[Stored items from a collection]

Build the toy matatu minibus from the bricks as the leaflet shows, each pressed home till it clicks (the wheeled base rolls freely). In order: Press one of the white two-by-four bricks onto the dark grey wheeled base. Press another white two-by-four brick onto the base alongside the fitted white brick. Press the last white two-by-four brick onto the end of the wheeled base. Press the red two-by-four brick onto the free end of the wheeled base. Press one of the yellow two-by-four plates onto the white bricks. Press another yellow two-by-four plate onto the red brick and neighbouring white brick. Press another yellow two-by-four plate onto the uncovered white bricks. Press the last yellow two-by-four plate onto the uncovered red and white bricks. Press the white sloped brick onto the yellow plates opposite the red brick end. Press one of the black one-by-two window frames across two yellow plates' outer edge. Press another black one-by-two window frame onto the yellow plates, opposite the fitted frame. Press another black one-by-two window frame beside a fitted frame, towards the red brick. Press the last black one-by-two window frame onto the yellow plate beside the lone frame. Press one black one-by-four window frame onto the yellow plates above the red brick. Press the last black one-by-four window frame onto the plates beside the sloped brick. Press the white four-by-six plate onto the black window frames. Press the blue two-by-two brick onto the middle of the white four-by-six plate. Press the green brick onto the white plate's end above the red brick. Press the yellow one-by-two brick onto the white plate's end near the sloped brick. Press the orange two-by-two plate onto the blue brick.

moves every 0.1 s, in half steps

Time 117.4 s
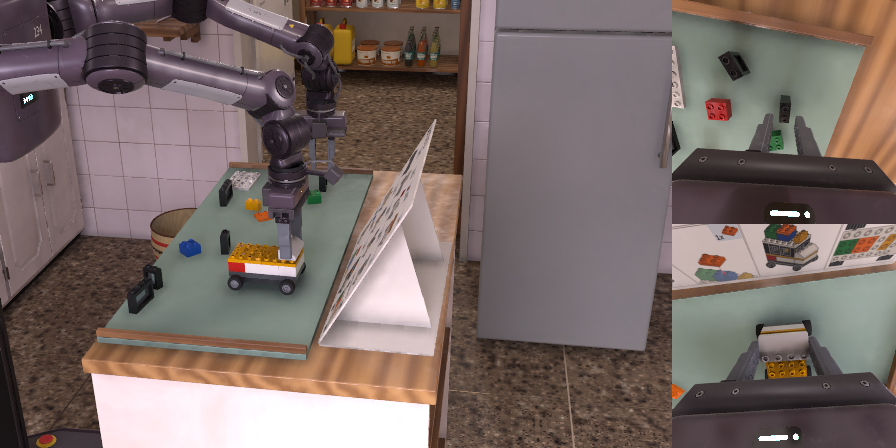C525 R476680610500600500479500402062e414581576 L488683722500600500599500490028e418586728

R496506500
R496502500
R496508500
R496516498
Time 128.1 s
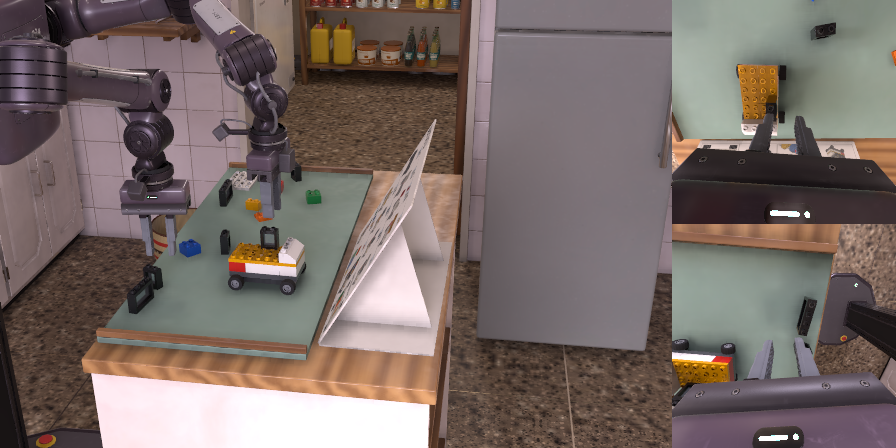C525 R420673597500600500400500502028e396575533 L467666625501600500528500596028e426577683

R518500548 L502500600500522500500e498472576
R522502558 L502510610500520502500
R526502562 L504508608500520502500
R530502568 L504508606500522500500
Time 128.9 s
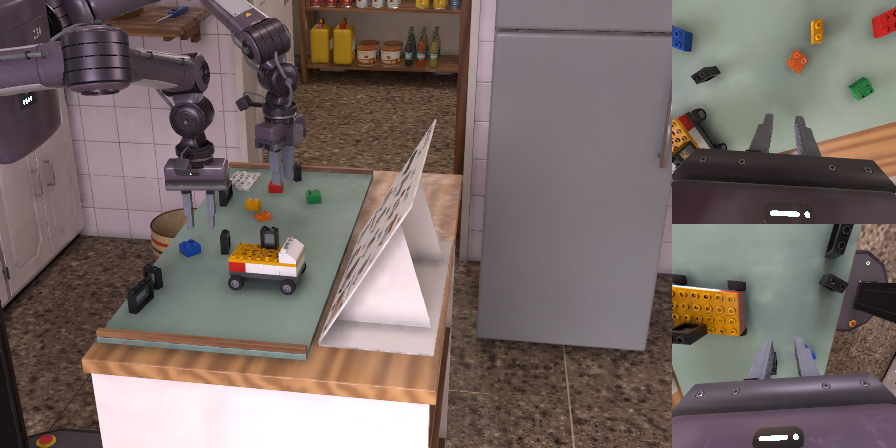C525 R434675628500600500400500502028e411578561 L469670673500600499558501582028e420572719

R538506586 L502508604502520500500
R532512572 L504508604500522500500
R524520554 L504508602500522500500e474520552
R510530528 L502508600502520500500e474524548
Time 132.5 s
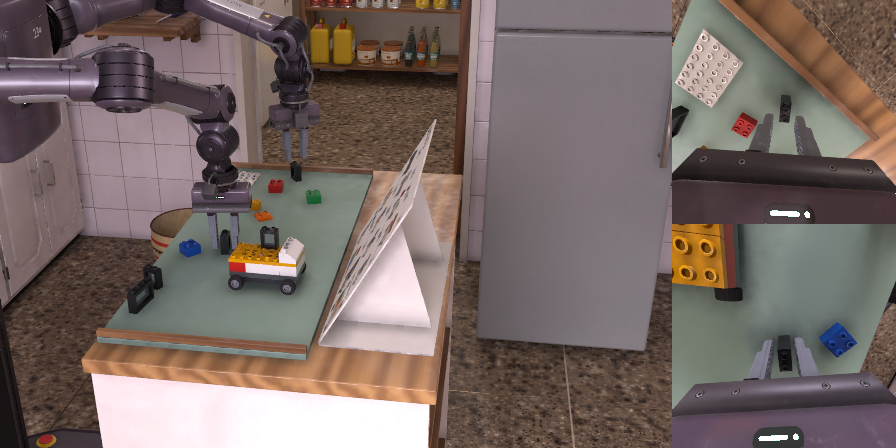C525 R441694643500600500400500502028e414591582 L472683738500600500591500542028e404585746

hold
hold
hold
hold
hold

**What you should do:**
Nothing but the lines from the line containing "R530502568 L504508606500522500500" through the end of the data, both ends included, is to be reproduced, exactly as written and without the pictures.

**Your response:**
R530502568 L504508606500522500500
Time 128.9 s
C525 R434675628500600500400500502028e411578561 L469670673500600499558501582028e420572719

R538506586 L502508604502520500500
R532512572 L504508604500522500500
R524520554 L504508602500522500500e474520552
R510530528 L502508600502520500500e474524548
Time 132.5 s
C525 R441694643500600500400500502028e414591582 L472683738500600500591500542028e404585746

hold
hold
hold
hold
hold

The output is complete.